But now the story had been waiting long enough. It thought, no doubt, as it did at the time when it sent her out in the world: "Again I must send this blinded person a great longing which will open her eyes."

The longing came over her in this manner: The homestead where she had grown up was sold. She journeyed to the home of her childhood to see it once again before strangers should occupy it.

The evening before she left there, perhaps nevermore to see the dear old place, she concluded in all meekness and humility to write the book in her own way and according to her own poor abilities. It was not going to be any great masterwork, as she had hoped. It might be a book at which people would laugh, but anyway she would write it—write it for herself, to save for herself what she could still save of the home—the dear old stories, the sweet peace of the care-free days, and the beautiful landscape with the long lakes and the many-hued blue hills.

But for her, who had hoped that she might yet learn to write a book people would care to read, it seemed as though she had relinquished the very thing in life she had been most eager to win. It was the hardest sacrifice she had made thus far.

A few weeks later, she was again at her home in Landskrona, seated at her writing-desk. She began writing—she didn't know exactly what it was to be—but she was not going to be afraid of the strong words, the exclamations, the interrogations, nor would she be afraid to give herself with all her childishness and all her dreams! After she had come to this decision, the pen began to move almost by itself. This made her quite delirious. She was carried away with enthusiasm. Ah, this was writing! Unfamiliar thoughts and things, or, rather, things she never had surmised were stored away in her brain, crowded down upon the paper. The pages were filled with a haste of which she had never dreamed. What had hitherto required months—no, years—to work out, was now accomplished in a couple of hours. That evening she wrote the story of the young countess' tramp over the ice on River Löven, and the flood at Ekeby.
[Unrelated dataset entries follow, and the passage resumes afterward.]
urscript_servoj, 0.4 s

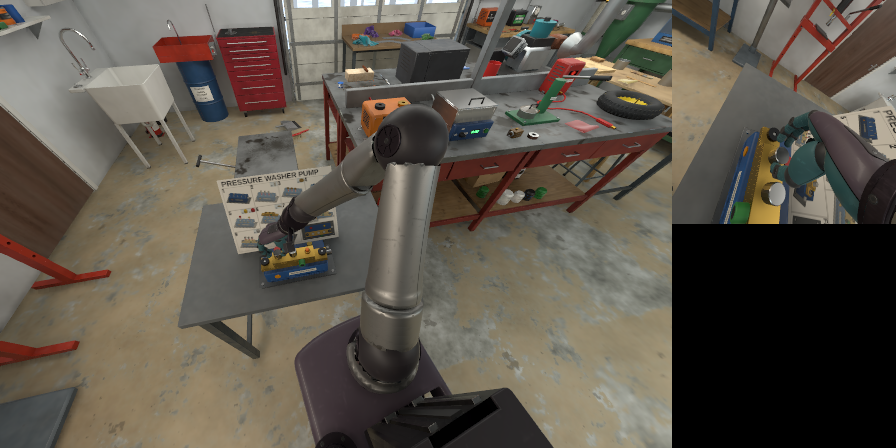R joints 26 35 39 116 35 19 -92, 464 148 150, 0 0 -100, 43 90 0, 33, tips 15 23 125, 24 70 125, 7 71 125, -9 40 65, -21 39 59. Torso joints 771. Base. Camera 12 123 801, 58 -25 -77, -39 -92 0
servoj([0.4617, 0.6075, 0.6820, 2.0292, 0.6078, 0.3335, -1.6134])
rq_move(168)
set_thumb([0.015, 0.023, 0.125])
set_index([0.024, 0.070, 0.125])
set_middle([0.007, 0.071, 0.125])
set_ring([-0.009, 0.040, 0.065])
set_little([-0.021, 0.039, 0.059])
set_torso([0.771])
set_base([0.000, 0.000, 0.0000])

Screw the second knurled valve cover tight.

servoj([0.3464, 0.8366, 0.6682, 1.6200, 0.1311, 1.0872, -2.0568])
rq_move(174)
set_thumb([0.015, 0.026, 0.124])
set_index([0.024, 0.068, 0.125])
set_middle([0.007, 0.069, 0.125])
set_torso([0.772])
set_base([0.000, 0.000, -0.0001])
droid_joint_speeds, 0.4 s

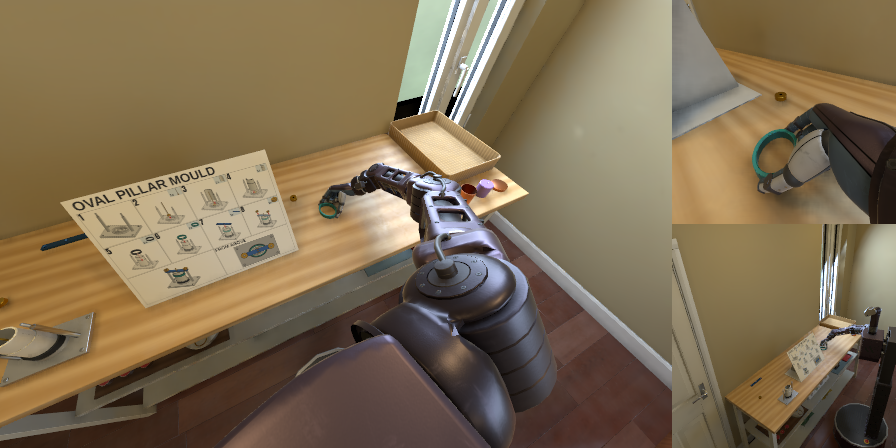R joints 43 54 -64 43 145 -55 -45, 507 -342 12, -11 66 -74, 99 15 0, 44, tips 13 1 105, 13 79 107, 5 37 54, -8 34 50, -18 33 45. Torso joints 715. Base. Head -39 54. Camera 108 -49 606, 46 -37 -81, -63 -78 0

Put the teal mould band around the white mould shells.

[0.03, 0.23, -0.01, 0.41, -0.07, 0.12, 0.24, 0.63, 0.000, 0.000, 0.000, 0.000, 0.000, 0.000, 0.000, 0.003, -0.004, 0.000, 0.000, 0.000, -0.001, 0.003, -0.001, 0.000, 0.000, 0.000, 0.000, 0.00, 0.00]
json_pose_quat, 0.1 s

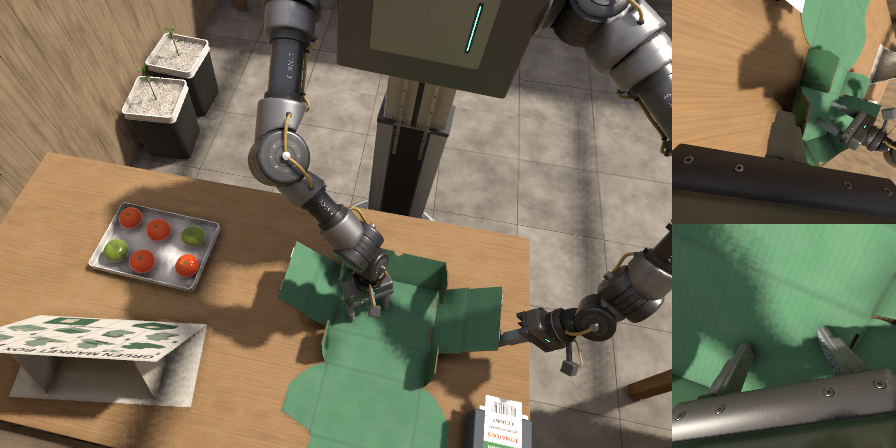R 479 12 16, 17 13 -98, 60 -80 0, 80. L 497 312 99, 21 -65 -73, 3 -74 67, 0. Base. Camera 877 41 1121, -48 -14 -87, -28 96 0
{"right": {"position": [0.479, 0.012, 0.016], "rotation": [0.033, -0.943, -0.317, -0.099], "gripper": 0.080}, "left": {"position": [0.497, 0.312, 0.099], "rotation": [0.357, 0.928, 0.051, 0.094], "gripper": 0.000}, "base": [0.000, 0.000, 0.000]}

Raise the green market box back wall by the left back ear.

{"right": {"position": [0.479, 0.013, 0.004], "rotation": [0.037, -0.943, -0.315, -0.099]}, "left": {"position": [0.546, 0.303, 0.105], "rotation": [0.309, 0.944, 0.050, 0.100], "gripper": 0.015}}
The following afternoon she wrote the scene in which the gouty ensign, Rutger von Örneclou, tries to raise himself in bed to dance the Cachuca, and the evening of the next day appeared the story of the old Mamsell who went off to visit the parsimonious Broby clergyman.

Now she knew for certain that in this style she could write the book; but she was just as certain that no one would have the patience to read it through.

However, not many chapters let themselves be written like this—in one breath. Most of them required long and arduous labor, and there were only little snatches of time in the afternoons which she could devote to authorship. When she had been writing about half a year, reckoning from the day when she had gone in for romanticism with a vengeance, about a dozen chapters were written. At this rate the book would be finished in three or four years.

It was in the spring of this year, 1890, that Idun invited prize competitors to send in short novelettes of about one hundred printed pages. This was an outlet for a story that wanted to be told and sent into the world. It must have been the story itself that prompted her sister to suggest to her that she make use of this opportunity. Here, at last, was a way of finding out if her story was so hopelessly bad! If it received the prize, much would be gained; if it didn't, she simply stood in exactly the same position as before.

She had nothing against the idea, but she had so little faith in herself that she couldn't come to any conclusion.